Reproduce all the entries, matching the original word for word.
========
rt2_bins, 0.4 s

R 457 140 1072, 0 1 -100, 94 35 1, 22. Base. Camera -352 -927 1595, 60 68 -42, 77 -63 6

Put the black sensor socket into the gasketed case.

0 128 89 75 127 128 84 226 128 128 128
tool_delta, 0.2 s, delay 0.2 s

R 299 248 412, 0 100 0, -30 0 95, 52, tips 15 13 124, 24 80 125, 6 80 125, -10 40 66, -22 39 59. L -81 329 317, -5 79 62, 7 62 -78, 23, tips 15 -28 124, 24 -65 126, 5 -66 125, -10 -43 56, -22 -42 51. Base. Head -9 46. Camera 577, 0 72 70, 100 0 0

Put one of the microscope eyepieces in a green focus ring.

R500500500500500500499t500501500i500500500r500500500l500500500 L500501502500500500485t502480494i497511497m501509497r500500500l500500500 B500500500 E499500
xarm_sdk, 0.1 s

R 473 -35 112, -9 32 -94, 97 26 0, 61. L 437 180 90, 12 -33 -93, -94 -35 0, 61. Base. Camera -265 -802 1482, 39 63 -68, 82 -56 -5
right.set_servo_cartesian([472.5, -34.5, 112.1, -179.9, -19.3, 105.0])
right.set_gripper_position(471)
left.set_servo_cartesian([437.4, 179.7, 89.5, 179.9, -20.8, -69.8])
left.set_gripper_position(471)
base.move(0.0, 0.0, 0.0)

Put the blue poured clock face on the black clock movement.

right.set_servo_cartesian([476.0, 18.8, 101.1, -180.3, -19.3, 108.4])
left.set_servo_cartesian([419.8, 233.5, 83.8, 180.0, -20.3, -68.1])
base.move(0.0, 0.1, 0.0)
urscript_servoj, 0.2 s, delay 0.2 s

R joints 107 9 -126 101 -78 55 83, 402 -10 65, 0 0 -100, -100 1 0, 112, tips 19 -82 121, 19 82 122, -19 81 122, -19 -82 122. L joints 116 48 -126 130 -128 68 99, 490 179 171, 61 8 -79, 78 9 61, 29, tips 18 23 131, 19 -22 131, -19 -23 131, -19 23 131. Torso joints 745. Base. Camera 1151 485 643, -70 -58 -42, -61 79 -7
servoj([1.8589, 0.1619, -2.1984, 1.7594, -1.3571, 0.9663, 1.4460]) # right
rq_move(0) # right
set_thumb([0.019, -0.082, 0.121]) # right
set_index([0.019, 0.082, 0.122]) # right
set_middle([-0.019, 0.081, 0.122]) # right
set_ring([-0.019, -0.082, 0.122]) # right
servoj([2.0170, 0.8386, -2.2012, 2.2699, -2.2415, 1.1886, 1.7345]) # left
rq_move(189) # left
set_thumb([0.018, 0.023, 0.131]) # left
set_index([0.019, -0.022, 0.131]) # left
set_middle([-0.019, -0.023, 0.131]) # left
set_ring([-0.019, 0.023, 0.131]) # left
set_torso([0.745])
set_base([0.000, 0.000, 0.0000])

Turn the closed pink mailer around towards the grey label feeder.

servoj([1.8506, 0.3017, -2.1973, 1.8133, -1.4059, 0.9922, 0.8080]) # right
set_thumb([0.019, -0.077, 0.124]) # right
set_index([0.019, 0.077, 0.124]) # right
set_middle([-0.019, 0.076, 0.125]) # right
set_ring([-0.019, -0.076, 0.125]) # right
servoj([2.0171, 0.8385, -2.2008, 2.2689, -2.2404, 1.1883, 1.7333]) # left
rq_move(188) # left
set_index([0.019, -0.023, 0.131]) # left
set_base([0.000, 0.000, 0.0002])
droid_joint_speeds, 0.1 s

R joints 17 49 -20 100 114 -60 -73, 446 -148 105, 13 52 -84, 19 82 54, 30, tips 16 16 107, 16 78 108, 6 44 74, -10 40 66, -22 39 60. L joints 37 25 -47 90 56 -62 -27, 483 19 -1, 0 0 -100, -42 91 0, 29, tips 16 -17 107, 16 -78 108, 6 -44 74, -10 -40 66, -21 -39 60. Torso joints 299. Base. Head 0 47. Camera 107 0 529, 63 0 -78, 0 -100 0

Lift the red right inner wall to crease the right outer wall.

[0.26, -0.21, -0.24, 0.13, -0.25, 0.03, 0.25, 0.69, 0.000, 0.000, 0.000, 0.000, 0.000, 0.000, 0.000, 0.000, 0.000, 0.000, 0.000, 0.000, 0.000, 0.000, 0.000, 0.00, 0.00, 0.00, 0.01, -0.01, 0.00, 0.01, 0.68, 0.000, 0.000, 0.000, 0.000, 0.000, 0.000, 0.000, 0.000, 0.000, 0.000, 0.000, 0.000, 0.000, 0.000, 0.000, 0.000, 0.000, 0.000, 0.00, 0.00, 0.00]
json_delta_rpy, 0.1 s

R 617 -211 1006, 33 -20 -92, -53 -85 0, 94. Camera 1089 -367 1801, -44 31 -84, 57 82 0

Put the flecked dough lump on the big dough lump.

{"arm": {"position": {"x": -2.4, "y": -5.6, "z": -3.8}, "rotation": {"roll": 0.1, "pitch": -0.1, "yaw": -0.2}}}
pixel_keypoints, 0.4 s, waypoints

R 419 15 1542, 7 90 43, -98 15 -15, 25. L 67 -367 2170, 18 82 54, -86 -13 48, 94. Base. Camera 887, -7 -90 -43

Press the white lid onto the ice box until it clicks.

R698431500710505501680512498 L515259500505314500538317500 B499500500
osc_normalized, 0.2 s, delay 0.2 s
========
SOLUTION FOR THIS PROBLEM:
rt2_bins, 0.4 s

R 457 140 1072, 0 1 -100, 94 35 1, 22. Base. Camera -352 -927 1595, 60 68 -42, 77 -63 6

Put the black sensor socket into the gasketed case.

0 128 89 75 127 128 84 226 128 128 128
tool_delta, 0.2 s, delay 0.2 s

R 299 248 412, 0 100 0, -30 0 95, 52, tips 15 13 124, 24 80 125, 6 80 125, -10 40 66, -22 39 59. L -81 329 317, -5 79 62, 7 62 -78, 23, tips 15 -28 124, 24 -65 126, 5 -66 125, -10 -43 56, -22 -42 51. Base. Head -9 46. Camera 577, 0 72 70, 100 0 0

Put one of the microscope eyepieces in a green focus ring.

R500500500500500500499t500501500i500500500r500500500l500500500 L500501502500500500485t502480494i497511497m501509497r500500500l500500500 B500500500 E499500
xarm_sdk, 0.1 s

R 473 -35 112, -9 32 -94, 97 26 0, 61. L 437 180 90, 12 -33 -93, -94 -35 0, 61. Base. Camera -265 -802 1482, 39 63 -68, 82 -56 -5
right.set_servo_cartesian([472.5, -34.5, 112.1, -179.9, -19.3, 105.0])
right.set_gripper_position(471)
left.set_servo_cartesian([437.4, 179.7, 89.5, 179.9, -20.8, -69.8])
left.set_gripper_position(471)
base.move(0.0, 0.0, 0.0)

Put the blue poured clock face on the black clock movement.

right.set_servo_cartesian([476.0, 18.8, 101.1, -180.3, -19.3, 108.4])
left.set_servo_cartesian([419.8, 233.5, 83.8, 180.0, -20.3, -68.1])
base.move(0.0, 0.1, 0.0)
urscript_servoj, 0.2 s, delay 0.2 s

R joints 107 9 -126 101 -78 55 83, 402 -10 65, 0 0 -100, -100 1 0, 112, tips 19 -82 121, 19 82 122, -19 81 122, -19 -82 122. L joints 116 48 -126 130 -128 68 99, 490 179 171, 61 8 -79, 78 9 61, 29, tips 18 23 131, 19 -22 131, -19 -23 131, -19 23 131. Torso joints 745. Base. Camera 1151 485 643, -70 -58 -42, -61 79 -7
servoj([1.8589, 0.1619, -2.1984, 1.7594, -1.3571, 0.9663, 1.4460]) # right
rq_move(0) # right
set_thumb([0.019, -0.082, 0.121]) # right
set_index([0.019, 0.082, 0.122]) # right
set_middle([-0.019, 0.081, 0.122]) # right
set_ring([-0.019, -0.082, 0.122]) # right
servoj([2.0170, 0.8386, -2.2012, 2.2699, -2.2415, 1.1886, 1.7345]) # left
rq_move(189) # left
set_thumb([0.018, 0.023, 0.131]) # left
set_index([0.019, -0.022, 0.131]) # left
set_middle([-0.019, -0.023, 0.131]) # left
set_ring([-0.019, 0.023, 0.131]) # left
set_torso([0.745])
set_base([0.000, 0.000, 0.0000])

Turn the closed pink mailer around towards the grey label feeder.

servoj([1.8506, 0.3017, -2.1973, 1.8133, -1.4059, 0.9922, 0.8080]) # right
set_thumb([0.019, -0.077, 0.124]) # right
set_index([0.019, 0.077, 0.124]) # right
set_middle([-0.019, 0.076, 0.125]) # right
set_ring([-0.019, -0.076, 0.125]) # right
servoj([2.0171, 0.8385, -2.2008, 2.2689, -2.2404, 1.1883, 1.7333]) # left
rq_move(188) # left
set_index([0.019, -0.023, 0.131]) # left
set_base([0.000, 0.000, 0.0002])
droid_joint_speeds, 0.1 s

R joints 17 49 -20 100 114 -60 -73, 446 -148 105, 13 52 -84, 19 82 54, 30, tips 16 16 107, 16 78 108, 6 44 74, -10 40 66, -22 39 60. L joints 37 25 -47 90 56 -62 -27, 483 19 -1, 0 0 -100, -42 91 0, 29, tips 16 -17 107, 16 -78 108, 6 -44 74, -10 -40 66, -21 -39 60. Torso joints 299. Base. Head 0 47. Camera 107 0 529, 63 0 -78, 0 -100 0

Lift the red right inner wall to crease the right outer wall.

[0.26, -0.21, -0.24, 0.13, -0.25, 0.03, 0.25, 0.69, 0.000, 0.000, 0.000, 0.000, 0.000, 0.000, 0.000, 0.000, 0.000, 0.000, 0.000, 0.000, 0.000, 0.000, 0.000, 0.00, 0.00, 0.00, 0.01, -0.01, 0.00, 0.01, 0.68, 0.000, 0.000, 0.000, 0.000, 0.000, 0.000, 0.000, 0.000, 0.000, 0.000, 0.000, 0.000, 0.000, 0.000, 0.000, 0.000, 0.000, 0.000, 0.00, 0.00, 0.00]
json_delta_rpy, 0.1 s

R 617 -211 1006, 33 -20 -92, -53 -85 0, 94. Camera 1089 -367 1801, -44 31 -84, 57 82 0

Put the flecked dough lump on the big dough lump.

{"arm": {"position": {"x": -2.4, "y": -5.6, "z": -3.8}, "rotation": {"roll": 0.1, "pitch": -0.1, "yaw": -0.2}}}
pixel_keypoints, 0.4 s, waypoints

R 419 15 1542, 7 90 43, -98 15 -15, 25. L 67 -367 2170, 18 82 54, -86 -13 48, 94. Base. Camera 887, -7 -90 -43

Press the white lid onto the ice box until it clicks.

R698431500710505501680512498 L515259500505314500538317500 B499500500
osc_normalized, 0.2 s, delay 0.2 s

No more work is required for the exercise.